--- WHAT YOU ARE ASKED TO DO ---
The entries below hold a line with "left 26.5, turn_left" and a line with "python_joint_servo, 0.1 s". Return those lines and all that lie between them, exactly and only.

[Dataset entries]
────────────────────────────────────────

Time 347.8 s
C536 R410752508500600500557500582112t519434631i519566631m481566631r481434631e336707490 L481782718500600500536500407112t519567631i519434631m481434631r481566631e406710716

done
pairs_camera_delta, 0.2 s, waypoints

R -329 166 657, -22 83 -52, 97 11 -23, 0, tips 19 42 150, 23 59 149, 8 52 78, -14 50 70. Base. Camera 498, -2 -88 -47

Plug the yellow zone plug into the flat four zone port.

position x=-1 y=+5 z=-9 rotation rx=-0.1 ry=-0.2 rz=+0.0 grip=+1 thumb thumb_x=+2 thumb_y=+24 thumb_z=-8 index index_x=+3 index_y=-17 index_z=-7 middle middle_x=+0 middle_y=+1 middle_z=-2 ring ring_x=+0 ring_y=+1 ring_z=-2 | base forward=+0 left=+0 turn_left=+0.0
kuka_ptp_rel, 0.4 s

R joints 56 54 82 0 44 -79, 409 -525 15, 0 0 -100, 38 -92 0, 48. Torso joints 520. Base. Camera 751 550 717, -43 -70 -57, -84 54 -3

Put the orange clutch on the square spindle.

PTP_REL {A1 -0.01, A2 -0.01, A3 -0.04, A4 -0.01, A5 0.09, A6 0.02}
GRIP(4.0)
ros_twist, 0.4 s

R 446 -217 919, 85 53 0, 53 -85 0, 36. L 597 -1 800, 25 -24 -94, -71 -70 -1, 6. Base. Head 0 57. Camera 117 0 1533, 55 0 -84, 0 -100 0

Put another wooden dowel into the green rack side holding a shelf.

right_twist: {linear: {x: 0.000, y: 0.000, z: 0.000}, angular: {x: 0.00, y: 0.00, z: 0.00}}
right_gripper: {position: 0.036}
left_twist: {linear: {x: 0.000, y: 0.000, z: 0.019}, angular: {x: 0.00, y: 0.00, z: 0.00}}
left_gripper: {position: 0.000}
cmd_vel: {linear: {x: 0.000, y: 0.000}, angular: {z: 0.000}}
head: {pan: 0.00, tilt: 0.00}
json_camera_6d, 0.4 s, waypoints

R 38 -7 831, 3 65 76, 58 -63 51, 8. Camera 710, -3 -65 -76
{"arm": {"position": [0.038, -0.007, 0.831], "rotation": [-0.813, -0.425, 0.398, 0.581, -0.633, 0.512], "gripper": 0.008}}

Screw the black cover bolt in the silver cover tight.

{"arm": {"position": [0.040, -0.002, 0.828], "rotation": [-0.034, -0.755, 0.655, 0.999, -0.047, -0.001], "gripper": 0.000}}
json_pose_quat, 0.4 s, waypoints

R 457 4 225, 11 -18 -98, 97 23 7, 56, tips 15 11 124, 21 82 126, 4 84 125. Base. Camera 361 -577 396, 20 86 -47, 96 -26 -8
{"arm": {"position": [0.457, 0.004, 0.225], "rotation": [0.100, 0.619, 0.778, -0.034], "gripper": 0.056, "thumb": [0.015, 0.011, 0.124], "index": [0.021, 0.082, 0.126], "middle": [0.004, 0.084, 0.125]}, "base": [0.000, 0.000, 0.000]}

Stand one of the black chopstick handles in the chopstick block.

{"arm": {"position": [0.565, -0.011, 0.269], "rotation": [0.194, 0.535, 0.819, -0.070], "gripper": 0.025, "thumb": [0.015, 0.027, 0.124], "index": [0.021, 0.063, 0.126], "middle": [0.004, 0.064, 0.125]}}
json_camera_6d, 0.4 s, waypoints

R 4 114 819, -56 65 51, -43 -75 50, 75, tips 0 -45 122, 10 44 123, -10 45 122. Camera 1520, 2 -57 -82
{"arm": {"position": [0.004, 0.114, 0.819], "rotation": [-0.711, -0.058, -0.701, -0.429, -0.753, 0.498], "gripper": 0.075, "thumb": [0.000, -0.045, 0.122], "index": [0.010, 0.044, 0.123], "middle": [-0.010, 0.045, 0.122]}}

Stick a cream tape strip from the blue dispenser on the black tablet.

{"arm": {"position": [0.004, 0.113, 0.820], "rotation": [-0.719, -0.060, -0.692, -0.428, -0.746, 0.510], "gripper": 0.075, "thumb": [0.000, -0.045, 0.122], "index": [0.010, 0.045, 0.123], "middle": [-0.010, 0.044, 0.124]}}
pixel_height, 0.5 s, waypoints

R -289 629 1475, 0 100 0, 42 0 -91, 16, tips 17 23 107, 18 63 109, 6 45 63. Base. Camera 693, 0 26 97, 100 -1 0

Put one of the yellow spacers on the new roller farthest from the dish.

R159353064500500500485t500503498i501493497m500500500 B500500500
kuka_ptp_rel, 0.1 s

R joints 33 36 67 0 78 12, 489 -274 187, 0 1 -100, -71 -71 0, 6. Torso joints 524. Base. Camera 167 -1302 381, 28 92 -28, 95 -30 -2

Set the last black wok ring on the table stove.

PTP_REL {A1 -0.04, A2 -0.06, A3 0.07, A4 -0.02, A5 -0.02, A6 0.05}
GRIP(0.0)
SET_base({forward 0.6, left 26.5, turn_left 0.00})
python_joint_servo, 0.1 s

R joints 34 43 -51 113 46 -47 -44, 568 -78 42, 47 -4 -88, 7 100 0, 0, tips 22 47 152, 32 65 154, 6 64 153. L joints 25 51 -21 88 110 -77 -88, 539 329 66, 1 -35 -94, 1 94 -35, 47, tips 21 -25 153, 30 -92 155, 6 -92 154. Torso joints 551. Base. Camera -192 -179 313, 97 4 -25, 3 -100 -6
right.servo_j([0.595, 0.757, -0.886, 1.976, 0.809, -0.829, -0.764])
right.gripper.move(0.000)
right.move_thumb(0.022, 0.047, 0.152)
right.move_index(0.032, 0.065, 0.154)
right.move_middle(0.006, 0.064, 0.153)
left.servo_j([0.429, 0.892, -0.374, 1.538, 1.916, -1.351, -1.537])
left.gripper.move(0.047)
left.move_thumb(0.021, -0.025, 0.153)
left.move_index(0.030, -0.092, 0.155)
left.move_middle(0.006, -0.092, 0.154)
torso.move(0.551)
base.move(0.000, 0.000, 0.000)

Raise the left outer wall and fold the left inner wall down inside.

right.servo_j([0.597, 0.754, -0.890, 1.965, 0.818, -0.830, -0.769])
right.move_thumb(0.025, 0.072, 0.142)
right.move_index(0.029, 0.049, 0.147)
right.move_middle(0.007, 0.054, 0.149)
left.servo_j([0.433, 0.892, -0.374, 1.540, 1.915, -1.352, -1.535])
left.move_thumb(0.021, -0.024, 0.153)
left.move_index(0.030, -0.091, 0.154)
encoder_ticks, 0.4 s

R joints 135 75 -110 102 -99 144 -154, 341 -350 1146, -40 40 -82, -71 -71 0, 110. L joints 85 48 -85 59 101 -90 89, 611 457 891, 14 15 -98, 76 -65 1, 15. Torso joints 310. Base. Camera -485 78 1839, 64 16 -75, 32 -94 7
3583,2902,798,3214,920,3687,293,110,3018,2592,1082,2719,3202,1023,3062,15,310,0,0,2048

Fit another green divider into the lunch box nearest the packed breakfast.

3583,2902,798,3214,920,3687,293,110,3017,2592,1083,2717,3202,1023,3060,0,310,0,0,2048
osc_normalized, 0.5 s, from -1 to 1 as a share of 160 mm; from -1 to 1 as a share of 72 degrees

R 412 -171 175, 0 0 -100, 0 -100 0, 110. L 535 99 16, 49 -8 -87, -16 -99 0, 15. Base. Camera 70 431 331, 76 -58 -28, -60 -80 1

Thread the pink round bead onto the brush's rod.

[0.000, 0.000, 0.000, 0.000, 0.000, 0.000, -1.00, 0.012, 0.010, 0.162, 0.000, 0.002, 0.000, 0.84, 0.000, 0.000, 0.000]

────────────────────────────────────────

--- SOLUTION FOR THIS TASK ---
SET_base({forward 0.6, left 26.5, turn_left 0.00})
python_joint_servo, 0.1 s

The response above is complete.